Last week, the continuing and deepening classes that I teach worked on halasana (plow pose shown above). Folks were wondering why they could come into a deep forward bend, such as paschimotanasana, but not plow?
What's interesting is that even though the pose takes flexibility (seems pretty obvious), it also take strength (less obvious). Even simpler poses, such as janu sirsasana (head to knee pose shown below) take some strength.
Taking a look at plow, we can break it down by what is required to perform such an asana with integrity and benefit to the body and mind:
Flexibility is needed in the backs of the legs, neck, low back, chest (to keep from collapsing), shoulders, and gluts.
To get the lift and maintain this pose, there must be strength in the shoulders, back, and backs of the legs.
3. Risk Factors
Plow is a more challenging pose and not recommending when you're starting out. Be certain you are comfortable in shoulderstand before attempting plow. Physical risks to watch for are in the neck, shoulders, and low back.

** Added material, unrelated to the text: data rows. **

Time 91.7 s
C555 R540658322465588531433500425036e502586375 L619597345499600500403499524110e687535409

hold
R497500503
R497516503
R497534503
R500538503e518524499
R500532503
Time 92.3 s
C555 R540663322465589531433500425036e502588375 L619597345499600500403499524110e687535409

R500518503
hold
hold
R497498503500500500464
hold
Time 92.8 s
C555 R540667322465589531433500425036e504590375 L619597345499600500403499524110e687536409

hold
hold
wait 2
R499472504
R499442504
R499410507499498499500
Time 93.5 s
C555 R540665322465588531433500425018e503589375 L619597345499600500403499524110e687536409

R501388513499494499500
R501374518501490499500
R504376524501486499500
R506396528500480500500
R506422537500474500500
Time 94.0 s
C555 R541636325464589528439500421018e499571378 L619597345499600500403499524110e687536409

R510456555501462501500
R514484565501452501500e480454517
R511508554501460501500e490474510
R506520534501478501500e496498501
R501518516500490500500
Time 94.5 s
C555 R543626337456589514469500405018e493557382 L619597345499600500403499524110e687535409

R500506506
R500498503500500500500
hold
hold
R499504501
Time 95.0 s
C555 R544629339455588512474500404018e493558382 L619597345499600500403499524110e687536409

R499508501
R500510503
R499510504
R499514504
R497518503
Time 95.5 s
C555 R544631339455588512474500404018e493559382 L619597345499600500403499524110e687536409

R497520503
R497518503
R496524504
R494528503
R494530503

Knowing all of this, if you struggle with a posture, such as plow or janu sirsasana, break it down into where flexibility, strength, and risks for that pose lie. Then use simpler poses to determine where you can use more muscle building, lengthening, or integration. Also, based on past injuries or physical challenges you might face, some poses might do more harm than good; take a look at the risks.